Hacker News new | ask | show | jobs
by strokirk 629 days ago
CI providers should definitely start proxying PyPI with their own cache.
3 comments

I wanted to spin up a mirror locally to do simple caching for docker builds but the tooling was lacking, there was a way to do a direct mirror of pypi locally but no other way of adding custom indices
I think Sonatype Nexus [1] can do that relatively easily. I don't know if the OSS version is enough, but I think most people and projects should be fine.

[1]: https://www.sonatype.com/products/sonatype-nexus-oss-downloa...

We've used Nexus OSS just the way you describe and it worked great.

We simply set it up as a kind of "passthrough cache", so if it didn't have the package it fetched it from pypi, and stored it to be used the next time someone wanted to install the same package.

Apart from being nice to pypi, we also got a bit of a decrease in CI runtime, because it fetched packages from the local cache 99% of the time.

DevPi might be your answer I think. Couple of years ago I set it up as a proxy plus hosting my own packages locally.
I'll take a look, I think it is something I looked at and had some issues with but it has been a couple years and the only thing I can remember is bandersnatch
Artifactory?
Pip already does its own caching, but it's maddeningly difficult to even locate and extract files, let alone set up anything usable.

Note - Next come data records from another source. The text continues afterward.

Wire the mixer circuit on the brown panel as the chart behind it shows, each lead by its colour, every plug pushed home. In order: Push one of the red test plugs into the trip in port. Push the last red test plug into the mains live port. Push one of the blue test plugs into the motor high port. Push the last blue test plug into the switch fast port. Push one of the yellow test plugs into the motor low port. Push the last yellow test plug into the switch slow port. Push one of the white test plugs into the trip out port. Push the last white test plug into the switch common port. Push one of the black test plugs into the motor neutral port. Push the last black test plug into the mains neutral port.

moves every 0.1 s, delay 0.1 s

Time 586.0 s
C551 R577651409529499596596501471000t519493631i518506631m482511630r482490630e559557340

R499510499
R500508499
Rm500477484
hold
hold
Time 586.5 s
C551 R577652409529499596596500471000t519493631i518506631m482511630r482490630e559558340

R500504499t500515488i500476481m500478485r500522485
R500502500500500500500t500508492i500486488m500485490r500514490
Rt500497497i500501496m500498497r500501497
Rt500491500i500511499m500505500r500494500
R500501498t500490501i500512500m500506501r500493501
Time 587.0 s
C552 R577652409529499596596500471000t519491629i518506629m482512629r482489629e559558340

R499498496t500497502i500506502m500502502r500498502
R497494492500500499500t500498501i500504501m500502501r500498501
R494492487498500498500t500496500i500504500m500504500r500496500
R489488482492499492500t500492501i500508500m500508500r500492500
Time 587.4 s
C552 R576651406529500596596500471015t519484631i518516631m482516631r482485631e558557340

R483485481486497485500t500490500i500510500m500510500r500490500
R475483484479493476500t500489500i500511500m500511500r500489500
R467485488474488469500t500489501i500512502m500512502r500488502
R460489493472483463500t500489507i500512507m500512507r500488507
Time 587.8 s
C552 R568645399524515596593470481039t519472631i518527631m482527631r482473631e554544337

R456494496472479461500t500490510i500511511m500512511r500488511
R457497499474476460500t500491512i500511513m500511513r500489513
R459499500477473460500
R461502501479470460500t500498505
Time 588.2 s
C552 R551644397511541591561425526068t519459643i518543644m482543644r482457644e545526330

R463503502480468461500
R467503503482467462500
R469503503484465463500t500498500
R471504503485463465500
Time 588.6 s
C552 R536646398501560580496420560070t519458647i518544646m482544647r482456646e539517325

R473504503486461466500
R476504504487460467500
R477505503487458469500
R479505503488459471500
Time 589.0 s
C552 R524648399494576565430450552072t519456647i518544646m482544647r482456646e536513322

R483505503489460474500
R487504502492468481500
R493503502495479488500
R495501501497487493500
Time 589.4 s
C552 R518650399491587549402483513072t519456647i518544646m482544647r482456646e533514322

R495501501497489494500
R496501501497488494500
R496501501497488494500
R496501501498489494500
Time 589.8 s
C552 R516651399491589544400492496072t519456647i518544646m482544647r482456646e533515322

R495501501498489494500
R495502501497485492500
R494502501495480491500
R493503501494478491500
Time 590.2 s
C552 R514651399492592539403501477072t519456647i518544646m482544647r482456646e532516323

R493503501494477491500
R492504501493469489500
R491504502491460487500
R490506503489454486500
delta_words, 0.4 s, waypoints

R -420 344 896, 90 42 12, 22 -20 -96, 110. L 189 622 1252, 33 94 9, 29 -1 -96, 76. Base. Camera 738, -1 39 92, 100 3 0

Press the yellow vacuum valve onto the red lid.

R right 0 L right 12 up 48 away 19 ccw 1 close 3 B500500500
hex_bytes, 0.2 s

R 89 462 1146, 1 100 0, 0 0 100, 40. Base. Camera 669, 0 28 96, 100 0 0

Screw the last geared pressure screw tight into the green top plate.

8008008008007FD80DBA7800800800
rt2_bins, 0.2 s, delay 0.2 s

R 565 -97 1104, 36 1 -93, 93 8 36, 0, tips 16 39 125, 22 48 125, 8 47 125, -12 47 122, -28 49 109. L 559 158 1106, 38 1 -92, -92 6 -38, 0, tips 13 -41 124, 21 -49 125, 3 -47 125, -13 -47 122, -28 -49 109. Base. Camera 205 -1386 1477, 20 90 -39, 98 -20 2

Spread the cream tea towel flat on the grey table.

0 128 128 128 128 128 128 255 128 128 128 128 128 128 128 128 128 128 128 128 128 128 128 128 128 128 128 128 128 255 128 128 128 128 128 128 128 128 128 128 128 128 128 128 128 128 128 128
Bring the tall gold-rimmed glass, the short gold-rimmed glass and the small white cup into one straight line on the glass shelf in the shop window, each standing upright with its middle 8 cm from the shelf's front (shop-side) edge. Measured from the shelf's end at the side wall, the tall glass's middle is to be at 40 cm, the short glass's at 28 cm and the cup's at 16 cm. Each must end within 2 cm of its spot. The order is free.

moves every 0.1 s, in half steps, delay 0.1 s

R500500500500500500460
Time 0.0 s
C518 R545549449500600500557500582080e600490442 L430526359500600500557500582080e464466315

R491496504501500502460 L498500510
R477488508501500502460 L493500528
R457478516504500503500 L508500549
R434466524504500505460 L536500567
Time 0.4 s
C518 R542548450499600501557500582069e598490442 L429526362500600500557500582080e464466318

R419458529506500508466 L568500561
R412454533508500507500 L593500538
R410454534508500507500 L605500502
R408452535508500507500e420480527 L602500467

It's also needlessly difficult to make Pip just use such a cache directly - for example, if you haven't pinned a version, it will automatically check PyPI to figure out the latest version even if you have cached wheels already.

I don't know (I lack the experience), but I assume that container systems get in the way of Pip finding its normal cache, too. (If they're emulating a filesystem or something, then the cache is in the wrong filesystem unless you reuse the container.)

It might honestly be easier and cheaper for those CI providers to just pay PyPI's bandwidth costs.